[SPARK-30338][SQL] Avoid unnecessary InternalRow copies in ParquetRowConverter

### What changes were proposed in this pull request?

This PR modifies `ParquetRowConverter` to remove unnecessary `InternalRow.copy()` calls for structs that are directly nested in other structs.

### Why are the changes needed?

These changes  can significantly improve performance when reading Parquet files that contain deeply-nested structs with many fields.

The `ParquetRowConverter` uses per-field `Converter`s for handling individual fields. Internally, these converters may have mutable state and may return mutable objects. In most cases, each `converter` is only invoked once per Parquet record (this is true for top-level fields, for example). However, arrays and maps may call their child element converters multiple times per Parquet record: in these cases we must be careful to copy any mutable outputs returned by child converters.

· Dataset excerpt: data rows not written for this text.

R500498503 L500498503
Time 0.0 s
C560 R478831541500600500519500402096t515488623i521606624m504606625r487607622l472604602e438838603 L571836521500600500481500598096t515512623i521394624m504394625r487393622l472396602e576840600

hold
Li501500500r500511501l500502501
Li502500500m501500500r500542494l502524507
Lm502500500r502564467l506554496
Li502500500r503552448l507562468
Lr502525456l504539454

In the existing code, `InternalRow`s are copied whenever they are stored into _any_ parent container (not just maps and arrays). This copying can be especially expensive for deeply-nested fields, since a deep copy is performed at every level of nesting.

This PR modifies the code to avoid copies for structs that are directly nested in structs; see inline code comments for an argument for why this is safe.

### Does this PR introduce any user-facing change?

No.

### How was this patch tested?

**Correctness**:  I added new test cases to `ParquetIOSuite` to increase coverage of nested structs, including structs nested in arrays: previously this suite didn't test that case, so we used to lack mutation coverage of this `copy()` code (the suite's tests still passed if I incorrectly removed the `.copy()` in all cases). I also added a test for maps with struct keys and modified the existing "map with struct values" test case include maps with two elements (since the incorrect omission of a `copy()` can only be detected if the map has multiple elements).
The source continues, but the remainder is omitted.